It would be wrong though to disregard the church planting ideals of the LMS.  In a letter to Rev John Read a special suggestion was made , viz. the ‘widening and extending itself from year to year by a chain of Missionary stations’ (Els, 1971:32).  The LMS definitely had the emphasis to get the individual mission stations independent.  This spirit of independence was imparted at the Cape where the mission agency was initially called the ‘Kaapse Genootschap’ and not a zendelingsgenootschap15???, to stress their autonomy.  By contrast, the Moravian missionaries somehow cultivated a spirit of dependency on Germany.
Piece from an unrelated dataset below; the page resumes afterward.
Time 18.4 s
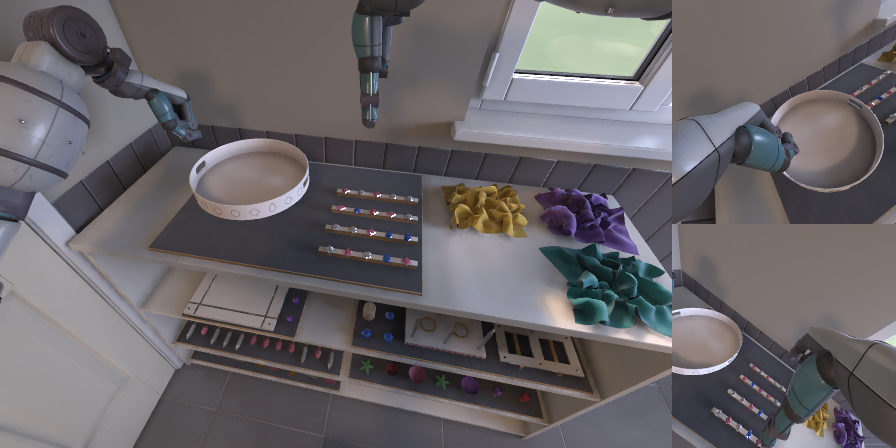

The Neglect of Religious Instruction          

The neglect of religious instruction by the slave owners was also extended to the slave children, ‘for fear of them being lost to them on their becoming Christians’ (Cited by Shell, 1974:43).
            This attitude became known to the South African Missionary Society, which focused on the Christian education of the slaves in the colony. Despairingly Rev. Vos of Roodezand (later called Tulbagh), a missionary pioneer of the Dutch Reformed Church, wrote to the authorities on the 9th of March, 1812:
            Sir! Exclusive of the false prejudice of the so-called Christians... there is another obstacle in this country to the progress of Christianity... It is, namely that a slave who is baptized may not be sold. This circumstance is the occasion that the proprietors of slaves, who may possess truly Christian hearts...object to their being baptized (Cited from Theal’s Records of the Cape Colony, by Shell, 1974, p.43).
              In 1817 legislation was modified to provide elementary education for Christian slave children, but this remained burdensome to the owners.  By 1823 it was decreed that Christian slave children should be sent to government free schools, but the owners did not observe this. On the other hand, Muslim education encouraged conversion to Islam in more than one way: ‘... the madressah system was open to all children, regardless of race, ... the Islam schools offered an alternative education for many people hostile to or suspicious of the ruling order’ (Shell, 1984:25).
            The spoken creolized Dutch, which later became Afrikaans, was used in the madressah (Qur’an school).This attracted the slaves. Achmat Davids made a special point of the value of the spoken Malayu as a glue to the Cape Muslims at a time of hardship. The use of the later development into Afrikaans towards the end of the last century may have been a form of protest by the Coloured population at the Cape. Ebrahim Moosa (in Living Faiths in South Africa, Prozesky and de Gruchy: 1995:133) pointed to the role of the madressah in the empowerment of the Muslim slaves. Furthermore he noted that the word for a contract of manumission - mukatabah - shares the root k-t-b, the word for writing (Prozesky and de Gruchy: 1995:133). Such a contract was an agreement whereby the slave paid the master a sum in return for his or her liberty. (Some slaves were allowed to practice a trade privately.)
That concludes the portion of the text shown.